NASA is already planning for the day when parts of the Kennedy Space Center, on Florida’s Cape Canaveral, will be underwater.
According to the Intergovernmental Panel on Climate Change, sea levels could rise by more than three feet by the end of this century. The United States Army Corps of Engineers projects that they could rise by as much as five feet; the National Oceanic and Atmospheric Administration predicts up to six and a half feet. All these projections are probably low.
Many geologists, are looking at the possibility of a ten-to-thirty-foot range by the end of the century.
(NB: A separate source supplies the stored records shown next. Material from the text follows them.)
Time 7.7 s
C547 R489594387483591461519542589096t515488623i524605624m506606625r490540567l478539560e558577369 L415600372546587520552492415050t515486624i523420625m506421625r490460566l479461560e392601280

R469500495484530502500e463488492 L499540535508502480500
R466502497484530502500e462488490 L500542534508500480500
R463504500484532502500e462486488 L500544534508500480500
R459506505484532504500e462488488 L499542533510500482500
The amount of water on the planet is fixed (and has been for billions of years). Its distribution, however, is subject to all sorts of rearrangements. In the coldest part of the last ice age, about twenty thousand years ago, so much water was tied up in ice sheets that sea levels were almost four hundred feet lower than they are today. At that point, Miami Beach, instead of being an island, was fifteen miles from the Atlantic Coast. Sarasota was a hundred miles inland from the Gulf of Mexico, and the outline of the Sunshine State looked less like a skinny finger than like a plump heel.
As the ice age ended and the planet warmed, the world’s coastlines assumed their present configuration. There’s a good deal of evidence—much of it now submerged—that this process did not take place slowly and steadily but, rather, in fits and starts.
As temperatures climb again, so, too, will sea levels. One reason for this is that water, as it heats up, expands. The process of thermal expansion follows well-known physical laws, and its impact is relatively easy to calculate. It is more difficult to predict how the earth’s remaining ice sheets will behave, and this difficulty accounts for the wide range in projections.